I will present an overview of my group’s work on topological effects in photonics. Since the pioneering work of Haldane and Raghu, there has been rapid growth in interest in how topology shapes the physics of electromagnetic systems, especially in systems that show nonreciprocity through broken time-reversal symmetry. This talk will connect several key ideas, such as nonlocality, dispersion, and periodicity, into a unified picture of the topological behavior of photonic systems.
At the core is the special nature of dispersive electromagnetic systems, where frequency-dependent responses can lead to surprising effects. A notable example is particle-hole symmetry: unlike in electronic systems, this symmetry can produce an electromagnetic spectrum without a lower bound and support an infinite ladder of edge states, giving rise to new forms of boundary phenomena. Dispersion in periodic systems can also cause bands to accumulate around resonance frequencies, which challenges standard classifications and creates topologies that are not well defined.
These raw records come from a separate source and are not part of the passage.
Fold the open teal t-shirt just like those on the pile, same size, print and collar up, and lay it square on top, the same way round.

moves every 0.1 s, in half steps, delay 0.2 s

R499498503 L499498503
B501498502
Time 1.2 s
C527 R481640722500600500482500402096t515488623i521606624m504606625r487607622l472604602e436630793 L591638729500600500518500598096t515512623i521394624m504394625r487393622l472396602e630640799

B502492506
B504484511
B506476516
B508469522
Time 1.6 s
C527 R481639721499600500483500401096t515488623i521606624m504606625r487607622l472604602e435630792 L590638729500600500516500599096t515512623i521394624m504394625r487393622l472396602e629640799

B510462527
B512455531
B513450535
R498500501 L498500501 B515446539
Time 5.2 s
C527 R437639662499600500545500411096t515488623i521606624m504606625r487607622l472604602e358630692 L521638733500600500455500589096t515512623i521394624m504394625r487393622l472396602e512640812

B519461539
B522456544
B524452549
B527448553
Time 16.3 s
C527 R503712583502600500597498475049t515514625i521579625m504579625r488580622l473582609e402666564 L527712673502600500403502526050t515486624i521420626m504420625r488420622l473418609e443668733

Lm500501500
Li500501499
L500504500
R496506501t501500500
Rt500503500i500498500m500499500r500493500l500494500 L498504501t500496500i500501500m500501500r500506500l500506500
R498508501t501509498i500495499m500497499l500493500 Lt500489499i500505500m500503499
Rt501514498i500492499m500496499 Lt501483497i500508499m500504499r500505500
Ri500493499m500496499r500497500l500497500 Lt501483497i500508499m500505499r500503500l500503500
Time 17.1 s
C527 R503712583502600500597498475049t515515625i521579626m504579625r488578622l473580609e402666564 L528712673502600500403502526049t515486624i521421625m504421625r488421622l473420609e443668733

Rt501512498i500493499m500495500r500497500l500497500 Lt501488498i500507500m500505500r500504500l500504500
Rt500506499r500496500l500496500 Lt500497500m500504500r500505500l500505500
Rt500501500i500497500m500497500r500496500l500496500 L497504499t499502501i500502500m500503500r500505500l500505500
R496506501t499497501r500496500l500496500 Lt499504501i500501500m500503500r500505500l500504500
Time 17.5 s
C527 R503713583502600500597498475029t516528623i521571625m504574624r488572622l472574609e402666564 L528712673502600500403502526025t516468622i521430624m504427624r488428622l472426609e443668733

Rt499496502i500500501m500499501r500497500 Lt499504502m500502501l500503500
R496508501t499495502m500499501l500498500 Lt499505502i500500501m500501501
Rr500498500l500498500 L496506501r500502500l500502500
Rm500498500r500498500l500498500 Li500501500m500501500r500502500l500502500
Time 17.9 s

I will show that such ill-defined topologies are closely tied to real-space singularities, where electromagnetic fields diverge and the bulk–edge correspondence fails, even in strongly dissipative systems. Most strikingly, in the absence of suitable spatial cut-offs, electromagnetic systems may even seem to violate basic principles of thermodynamic equilibrium, leading to thermodynamic paradoxes. The resolution comes from including nonlocal effects, which prevent unphysical localization and restore consistency by setting spatial scales through physical processes such as drift-diffusion in plasmas or exchange interactions in ferrites.